Did you not click the link and check out the benchmark results? It does make apps run faster.. MUCH faster.

19 seconds out of Cinebench at stock clocks is amazing! That was using a Kentsfield clocked at 2.4Ghz. Now compare that to an AthlonFX-62 oc'ed to 3Ghz which get's 33.3s... HUGE performance boost.
 
Right now there isn't much use for Quad-core unless you use software that takes advantage of it.

Intel is going to be hurting in memory bandwidth benchmarks, however, in real-world benchmarks that use programs that take advantage of multiple cores it will be spanking. It will spank 4x4, hands down.

4x4 is just a duct tape way to make a quad-core processor system. If AMD was able to produce quad-core right now you wouldn't be hearing about 4x4.

An Intel quad-core system will be much easier and cheaper to implement than a 4x4 system.

Although I do not like them gluing together two dual core chips, Intel does this as a step. The next step will be a true quad-core chip. Then they'll glue two of those together for 8 cores, and then they'll make a true 8-core chip, etc...

Adding sockets onto a motherboard is NOT the answer for home users and even most gamers.
 
Did you not click the link and check out the benchmark results? It does make apps run faster.. MUCH faster.

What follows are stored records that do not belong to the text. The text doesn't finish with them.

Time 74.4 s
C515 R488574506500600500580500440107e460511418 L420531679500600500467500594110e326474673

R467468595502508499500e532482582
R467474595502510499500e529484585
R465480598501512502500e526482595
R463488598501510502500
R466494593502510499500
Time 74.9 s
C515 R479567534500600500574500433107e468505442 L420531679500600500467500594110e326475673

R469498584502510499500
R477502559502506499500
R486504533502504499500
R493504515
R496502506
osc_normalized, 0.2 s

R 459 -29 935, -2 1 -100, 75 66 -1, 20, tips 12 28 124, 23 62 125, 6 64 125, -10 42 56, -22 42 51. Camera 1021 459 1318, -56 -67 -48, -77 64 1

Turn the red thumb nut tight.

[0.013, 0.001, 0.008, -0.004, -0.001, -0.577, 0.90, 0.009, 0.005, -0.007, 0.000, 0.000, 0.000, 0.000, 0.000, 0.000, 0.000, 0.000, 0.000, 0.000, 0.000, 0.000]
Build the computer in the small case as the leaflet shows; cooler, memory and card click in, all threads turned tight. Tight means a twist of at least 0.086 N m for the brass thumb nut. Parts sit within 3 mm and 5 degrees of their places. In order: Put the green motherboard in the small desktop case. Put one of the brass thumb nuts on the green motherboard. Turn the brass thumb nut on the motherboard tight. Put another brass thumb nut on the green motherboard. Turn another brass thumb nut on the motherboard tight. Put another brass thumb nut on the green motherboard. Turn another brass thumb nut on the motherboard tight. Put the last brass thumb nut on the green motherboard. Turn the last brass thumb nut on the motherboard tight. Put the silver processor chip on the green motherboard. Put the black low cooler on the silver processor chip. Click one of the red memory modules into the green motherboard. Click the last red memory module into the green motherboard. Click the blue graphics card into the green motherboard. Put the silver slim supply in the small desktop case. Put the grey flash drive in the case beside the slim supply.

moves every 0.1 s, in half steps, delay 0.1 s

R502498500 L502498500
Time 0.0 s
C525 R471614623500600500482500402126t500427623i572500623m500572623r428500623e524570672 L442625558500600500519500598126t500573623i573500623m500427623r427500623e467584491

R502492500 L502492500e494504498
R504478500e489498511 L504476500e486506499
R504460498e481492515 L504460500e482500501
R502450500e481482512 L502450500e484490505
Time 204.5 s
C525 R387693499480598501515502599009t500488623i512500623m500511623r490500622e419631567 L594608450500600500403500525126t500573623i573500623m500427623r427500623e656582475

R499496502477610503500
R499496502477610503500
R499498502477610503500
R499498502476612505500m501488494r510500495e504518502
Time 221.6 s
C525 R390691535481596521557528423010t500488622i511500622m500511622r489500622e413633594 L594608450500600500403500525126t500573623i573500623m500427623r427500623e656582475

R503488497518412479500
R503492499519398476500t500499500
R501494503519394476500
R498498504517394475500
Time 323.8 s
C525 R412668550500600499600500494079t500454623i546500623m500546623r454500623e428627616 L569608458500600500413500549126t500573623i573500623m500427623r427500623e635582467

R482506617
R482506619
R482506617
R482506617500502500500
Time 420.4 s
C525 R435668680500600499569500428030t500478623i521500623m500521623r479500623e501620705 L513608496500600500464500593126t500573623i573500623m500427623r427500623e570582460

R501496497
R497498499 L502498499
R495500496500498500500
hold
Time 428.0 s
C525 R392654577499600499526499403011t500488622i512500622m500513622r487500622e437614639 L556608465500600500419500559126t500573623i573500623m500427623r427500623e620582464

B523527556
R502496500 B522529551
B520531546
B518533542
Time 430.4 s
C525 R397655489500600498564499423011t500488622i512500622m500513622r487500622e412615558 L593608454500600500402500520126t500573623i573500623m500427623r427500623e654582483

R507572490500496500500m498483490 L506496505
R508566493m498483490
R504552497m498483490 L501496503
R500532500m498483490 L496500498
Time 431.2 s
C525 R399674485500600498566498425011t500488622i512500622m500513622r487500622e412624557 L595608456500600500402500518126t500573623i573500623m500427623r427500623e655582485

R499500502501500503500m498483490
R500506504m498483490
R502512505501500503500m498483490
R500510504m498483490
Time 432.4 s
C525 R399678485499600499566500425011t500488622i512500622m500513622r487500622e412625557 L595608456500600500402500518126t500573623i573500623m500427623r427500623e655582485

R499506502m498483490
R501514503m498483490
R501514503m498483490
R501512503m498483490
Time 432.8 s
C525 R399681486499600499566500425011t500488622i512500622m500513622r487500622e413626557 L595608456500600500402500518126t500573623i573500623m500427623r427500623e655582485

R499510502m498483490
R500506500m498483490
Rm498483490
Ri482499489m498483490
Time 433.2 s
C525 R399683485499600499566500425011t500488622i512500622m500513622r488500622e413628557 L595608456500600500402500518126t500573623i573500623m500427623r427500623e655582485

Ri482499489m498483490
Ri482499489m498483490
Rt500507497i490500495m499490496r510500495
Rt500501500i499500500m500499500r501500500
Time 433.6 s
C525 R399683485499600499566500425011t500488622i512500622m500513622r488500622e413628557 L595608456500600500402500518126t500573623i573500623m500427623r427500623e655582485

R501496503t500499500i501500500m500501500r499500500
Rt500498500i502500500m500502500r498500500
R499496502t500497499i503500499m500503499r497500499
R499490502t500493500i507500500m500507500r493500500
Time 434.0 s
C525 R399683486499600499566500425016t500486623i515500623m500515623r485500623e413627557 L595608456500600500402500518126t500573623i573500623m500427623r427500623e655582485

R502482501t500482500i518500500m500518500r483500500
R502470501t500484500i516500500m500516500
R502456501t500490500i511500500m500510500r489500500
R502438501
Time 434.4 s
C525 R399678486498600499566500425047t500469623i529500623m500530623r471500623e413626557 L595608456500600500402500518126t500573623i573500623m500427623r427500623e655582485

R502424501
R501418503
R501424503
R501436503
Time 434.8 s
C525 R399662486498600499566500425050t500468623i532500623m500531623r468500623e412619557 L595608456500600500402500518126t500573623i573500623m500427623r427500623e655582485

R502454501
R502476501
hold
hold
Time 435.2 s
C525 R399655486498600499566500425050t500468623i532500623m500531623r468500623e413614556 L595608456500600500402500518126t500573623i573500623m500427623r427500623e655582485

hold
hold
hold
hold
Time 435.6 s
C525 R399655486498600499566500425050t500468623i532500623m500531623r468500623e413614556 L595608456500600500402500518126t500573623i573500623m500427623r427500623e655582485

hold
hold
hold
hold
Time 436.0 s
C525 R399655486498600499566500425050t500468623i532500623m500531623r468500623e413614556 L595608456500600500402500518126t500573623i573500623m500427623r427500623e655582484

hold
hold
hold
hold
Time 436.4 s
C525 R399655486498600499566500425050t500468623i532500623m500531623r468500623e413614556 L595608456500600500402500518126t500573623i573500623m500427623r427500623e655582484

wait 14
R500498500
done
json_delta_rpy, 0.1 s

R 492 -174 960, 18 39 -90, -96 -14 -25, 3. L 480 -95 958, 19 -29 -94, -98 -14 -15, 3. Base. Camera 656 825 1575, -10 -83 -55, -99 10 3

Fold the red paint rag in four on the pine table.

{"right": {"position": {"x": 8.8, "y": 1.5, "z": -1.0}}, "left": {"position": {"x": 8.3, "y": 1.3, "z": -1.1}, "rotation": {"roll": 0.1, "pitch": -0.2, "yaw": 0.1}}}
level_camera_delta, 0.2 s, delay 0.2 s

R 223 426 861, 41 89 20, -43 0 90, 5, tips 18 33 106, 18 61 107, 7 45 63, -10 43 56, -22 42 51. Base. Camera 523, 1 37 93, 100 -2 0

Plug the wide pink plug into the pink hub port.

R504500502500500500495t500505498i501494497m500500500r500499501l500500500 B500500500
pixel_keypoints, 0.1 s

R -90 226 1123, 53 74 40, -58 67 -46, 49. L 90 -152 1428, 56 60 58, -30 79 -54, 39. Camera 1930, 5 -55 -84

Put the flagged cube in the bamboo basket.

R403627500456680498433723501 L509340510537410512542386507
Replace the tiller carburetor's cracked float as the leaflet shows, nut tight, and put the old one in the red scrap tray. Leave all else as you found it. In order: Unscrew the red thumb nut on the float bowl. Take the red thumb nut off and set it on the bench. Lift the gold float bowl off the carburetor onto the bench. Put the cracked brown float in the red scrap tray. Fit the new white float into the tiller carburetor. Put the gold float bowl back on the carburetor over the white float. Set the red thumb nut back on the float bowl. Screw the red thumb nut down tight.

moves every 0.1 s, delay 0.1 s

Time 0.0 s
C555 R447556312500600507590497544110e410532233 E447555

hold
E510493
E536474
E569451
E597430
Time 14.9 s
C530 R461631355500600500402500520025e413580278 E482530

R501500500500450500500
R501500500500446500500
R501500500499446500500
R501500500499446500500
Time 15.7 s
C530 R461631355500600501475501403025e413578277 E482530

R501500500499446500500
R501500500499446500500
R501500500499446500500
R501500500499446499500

19 seconds out of Cinebench at stock clocks is amazing! That was using a Kentsfield clocked at 2.4Ghz. Now compare that to an AthlonFX-62 oc'ed to 3Ghz which get's 33.3s... HUGE performance boost.
Actually, I did...and at the very least I'm glad to see Intel produce a quad core cpu that runs well on a multi-thread enabled benchmark...as noted:
Right now there isn't much use for Quad-core unless you use software that takes advantage of it.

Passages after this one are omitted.